自信を失くして精神的に情緒不安定だったりします。
そういう人間が陥りやすいメンタルだったり落とし穴だったりを教えて導いてくれます。
こういうのはコーチングっていうのかな?
例えば、4月5月の時期はやる気もあるし教えるのが上手い講師に勉強を教わっているから勉強も楽しいと感じるのですが、
また来年の受験も失敗するんじゃないか?
という不安もあるんです。
やる気の充実しているプラスの時と
不安でまたダメなんじゃないかというマイナスの時が交互にくるんです。
そんな時に受験が失敗した原因を端的に教えてくれたんです。
『失敗したのは誘惑に負けた自分の弱さが原因』
人間は失敗すると失敗した原因を自分以外の何かのせいにしようとします。
自己防衛の一つなのかもしれません。
僕も受験に失敗した原因をどこか周りのせいにしていました。
環境だったり勉強法だったり・・・。
違います。
受験に失敗した原因は誘惑に負けた自分自身の弱さが原因です。
『失敗したのは誘惑に負けた自分の弱さが原因』
この言葉を聞いてから情緒不安定はなくなって前向きな気持ちになったのを覚えています。
あとこんなこともありました。
1月2月にもなるともう少しで受験本番です。
合格するかどうかは置いておいて、学力的には4月の頃とは比較にならないほど成長したわけです。
人間というのは学んで成長している実感があると嬉しいものです。
本来であれば大学に合格することが目標達成になるのですが、
予備校で学んで知識を習得することも楽しいから、『もう一浪してもいいかな』と良からぬ感情も出てきたりします。
お世話になった講師に恩返しをしたいのであれば、
もう一年浪人することではなくて、志望した大学に合格することが一番の恩返しになります。
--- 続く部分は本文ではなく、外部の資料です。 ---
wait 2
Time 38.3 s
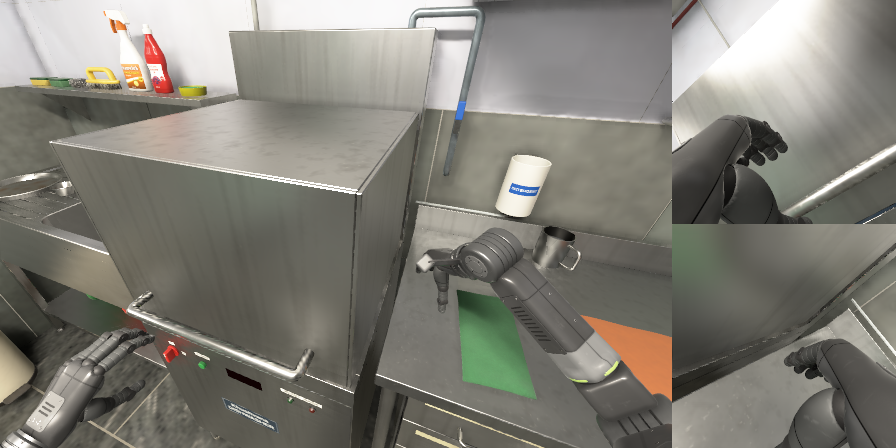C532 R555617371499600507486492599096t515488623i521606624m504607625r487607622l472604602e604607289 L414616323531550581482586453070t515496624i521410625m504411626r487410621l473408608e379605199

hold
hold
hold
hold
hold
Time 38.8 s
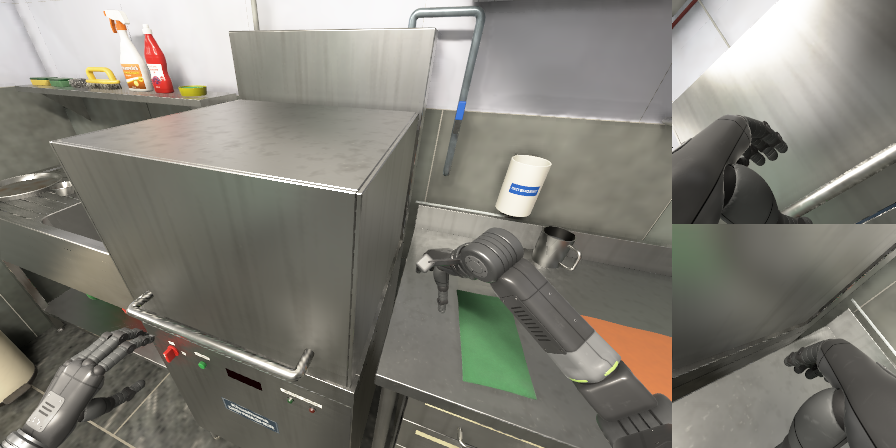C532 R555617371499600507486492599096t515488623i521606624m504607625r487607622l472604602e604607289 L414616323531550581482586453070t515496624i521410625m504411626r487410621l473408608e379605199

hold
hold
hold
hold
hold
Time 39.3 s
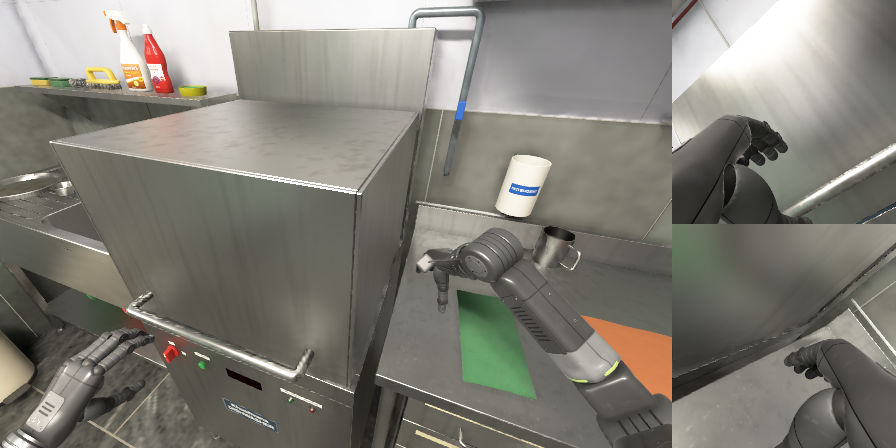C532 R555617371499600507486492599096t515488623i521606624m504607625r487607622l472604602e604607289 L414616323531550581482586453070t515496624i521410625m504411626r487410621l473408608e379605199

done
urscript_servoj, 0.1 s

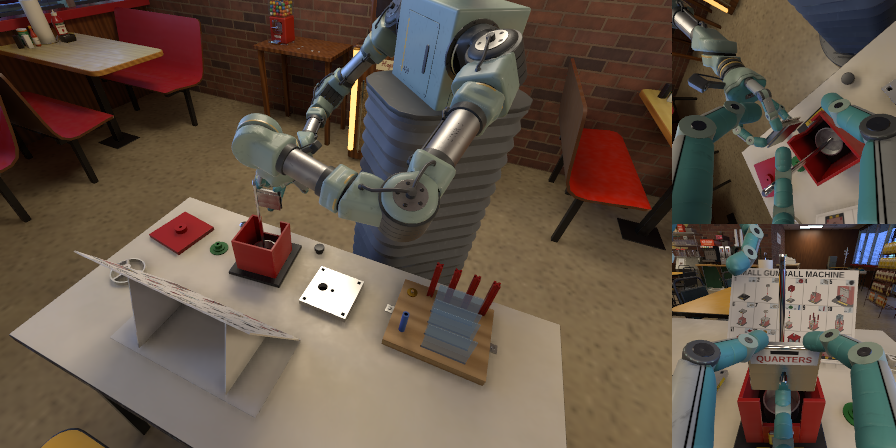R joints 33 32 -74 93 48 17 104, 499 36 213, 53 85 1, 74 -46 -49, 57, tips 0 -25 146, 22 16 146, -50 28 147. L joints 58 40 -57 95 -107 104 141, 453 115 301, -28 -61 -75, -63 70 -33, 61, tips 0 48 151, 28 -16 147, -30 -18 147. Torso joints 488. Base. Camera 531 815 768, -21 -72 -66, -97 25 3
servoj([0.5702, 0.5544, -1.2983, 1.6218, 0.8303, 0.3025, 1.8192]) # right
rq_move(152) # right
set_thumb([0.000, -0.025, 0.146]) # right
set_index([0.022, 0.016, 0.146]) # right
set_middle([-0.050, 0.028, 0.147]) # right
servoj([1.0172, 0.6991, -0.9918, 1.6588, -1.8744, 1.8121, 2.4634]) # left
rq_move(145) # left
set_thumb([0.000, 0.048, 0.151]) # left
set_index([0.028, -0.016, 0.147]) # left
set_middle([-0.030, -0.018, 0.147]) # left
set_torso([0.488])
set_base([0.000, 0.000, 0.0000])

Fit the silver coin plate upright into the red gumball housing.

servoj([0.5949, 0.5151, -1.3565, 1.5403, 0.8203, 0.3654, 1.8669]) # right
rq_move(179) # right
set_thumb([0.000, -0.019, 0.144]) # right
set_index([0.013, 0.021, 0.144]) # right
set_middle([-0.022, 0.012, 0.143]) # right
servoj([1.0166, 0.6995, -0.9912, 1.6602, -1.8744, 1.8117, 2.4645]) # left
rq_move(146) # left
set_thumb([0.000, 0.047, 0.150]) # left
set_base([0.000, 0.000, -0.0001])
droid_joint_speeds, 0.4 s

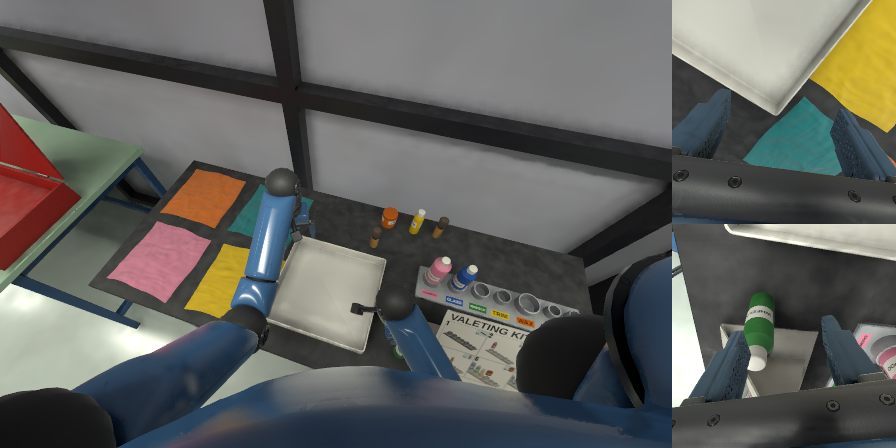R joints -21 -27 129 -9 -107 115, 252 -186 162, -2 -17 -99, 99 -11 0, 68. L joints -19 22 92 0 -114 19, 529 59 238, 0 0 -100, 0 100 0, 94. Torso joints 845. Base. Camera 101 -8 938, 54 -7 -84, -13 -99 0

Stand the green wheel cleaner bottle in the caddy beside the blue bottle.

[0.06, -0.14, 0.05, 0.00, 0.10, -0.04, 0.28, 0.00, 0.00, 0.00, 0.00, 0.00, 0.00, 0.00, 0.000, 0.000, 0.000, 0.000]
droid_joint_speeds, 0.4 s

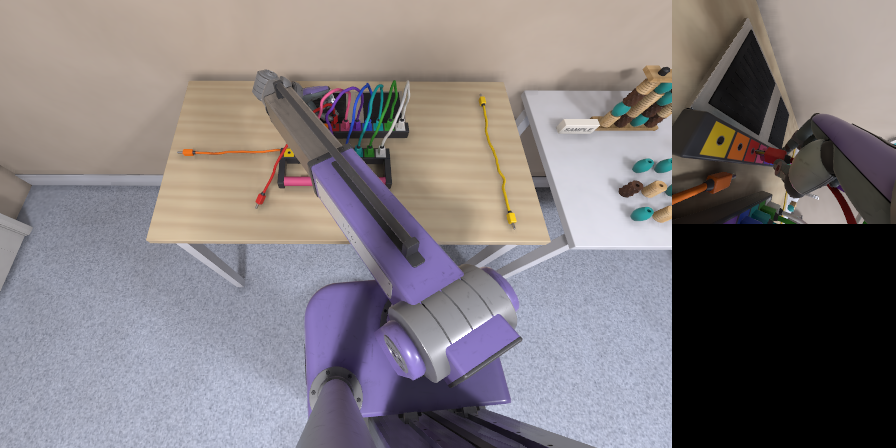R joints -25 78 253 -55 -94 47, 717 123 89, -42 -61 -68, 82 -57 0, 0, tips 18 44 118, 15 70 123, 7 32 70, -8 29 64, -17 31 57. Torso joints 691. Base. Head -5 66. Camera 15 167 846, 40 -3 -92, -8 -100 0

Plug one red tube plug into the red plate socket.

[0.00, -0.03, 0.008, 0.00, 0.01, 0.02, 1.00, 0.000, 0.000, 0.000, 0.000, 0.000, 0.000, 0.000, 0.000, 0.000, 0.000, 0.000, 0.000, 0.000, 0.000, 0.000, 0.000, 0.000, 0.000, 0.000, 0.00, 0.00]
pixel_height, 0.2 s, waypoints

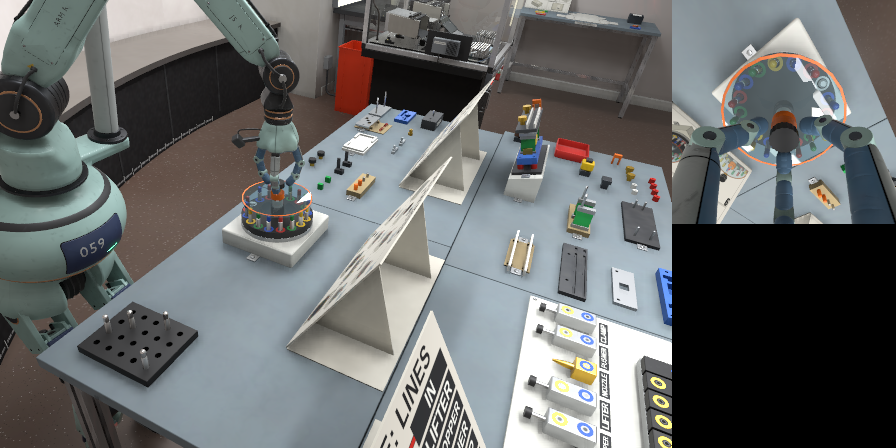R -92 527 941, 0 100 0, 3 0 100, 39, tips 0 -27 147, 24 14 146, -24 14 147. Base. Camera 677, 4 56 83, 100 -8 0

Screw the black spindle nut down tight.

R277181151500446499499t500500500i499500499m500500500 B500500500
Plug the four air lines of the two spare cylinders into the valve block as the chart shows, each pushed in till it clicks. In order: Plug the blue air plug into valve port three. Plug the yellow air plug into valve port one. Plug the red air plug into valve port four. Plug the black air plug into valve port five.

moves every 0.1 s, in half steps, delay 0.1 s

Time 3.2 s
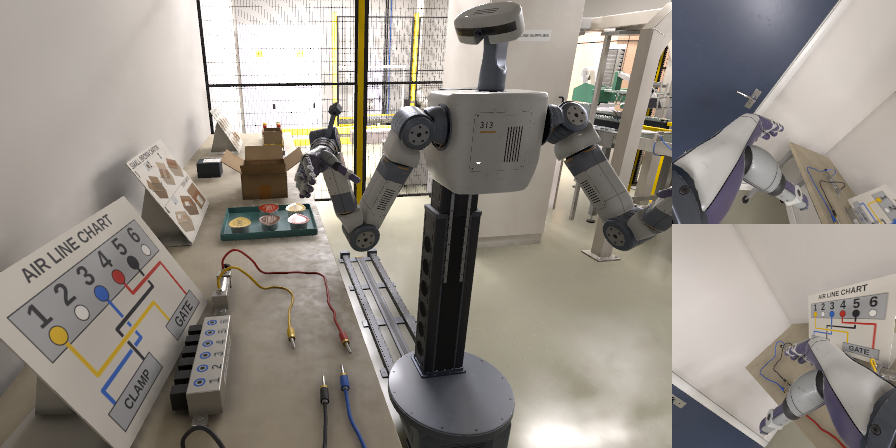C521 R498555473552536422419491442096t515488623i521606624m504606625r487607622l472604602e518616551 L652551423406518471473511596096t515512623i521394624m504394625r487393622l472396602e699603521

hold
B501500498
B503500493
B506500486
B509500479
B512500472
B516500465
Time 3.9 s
予備校にも卒業式?みたいなのがあって修了式?出陣式?っていうのかな?
ちょっと記憶が定かではありませんが、そういう感じのセレモニーがありました。
講師陣が一人ずつ激励のスピーチをしてくれるのですが、
こういうことを言われました。
『重要なのは、19歳とか20歳の時に思い描いている10年後20年後の自分に、
将来のなりたい自分にどれだけ肉迫できるか?
近付けるように日々過ごしていくのがこれからの君たちにとって一番重要なこと。』
予備校の講師は生徒を大学合格までサポートするのが一番の仕事ですが、
大学に入学した後に目標を失わないように上記の言葉を餞として送って頂きました。
コーチング(導くこと)とティーチング(教えること)の両方をかなり高い次元で実現しているのが予備校なんですよね。
教わったことをトレーナー業へ昇華させたい
受験勉強とカラダ作り。
受験生が陥りやすい心理とダイエットや体型改善をしたい人の心理。
受験の落とし穴とダイエットの落とし穴。
教える範囲や方法論などある程度確立されていますから、予備校の講師とパーソナルトレーナーは共通している点が多々あります。
あの時にお世話になった予備校が僕の理想です。
当店は開業から10年経っています。
僕がパーソナルトレーナーとして活動するのを含めると15年間になります。
現時点でどのぐらい近付けたのかは分かりませんけど、僕が活動している限りは少しでも近付けるようにしたい。